Don't monkeys hang upside-down sometimes? I know people do – at least financially. In fact, if you've bought a new car recently, there's a good chance you're upside-down right now.

With a car loan, upside-down means that your owe more on the car than it's worth. This is likely if you took out a loan with a small down payment or a long payback period.

Example:

New Car Cost: $25,000.00

Down Payment: $2,000.00

Annual Interest Rate: 7.50%

Loan Term: 60 months

At the end of one year your car would likely have a wholesale value of around $18,093. But your loan would have a balance of $19,062 You would be 'upside-down' to the tune of $968.

If you decided to trade in this car you would have to deliver the car to the dealer AND also give the dealer $968! Now the dealer isn't crazy, he's going to hide this. He will do his best to convince you that you are coming out ahead. But I guarantee he will get his $968. Always remember the dealer can prove anything with numbers.

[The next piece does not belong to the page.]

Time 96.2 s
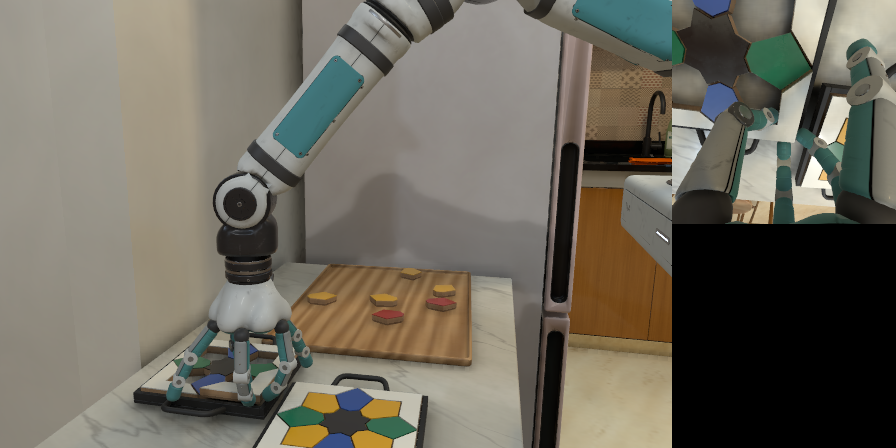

So are you stuck with the car forever? Well actually no. In this example you break even just about at the end of the second year. So at the end of the second year you should be able to trade it in and receive at least some credit towards a new car.

The obvious point here is that you should wait until the car is worth more than the loan balance before trading in.

However, a more important point I'm making is that small down payments or long loan terms are asking for trouble. In the case of car loans, let some other monkey be upside-down. Make a large down payment and keep the term short.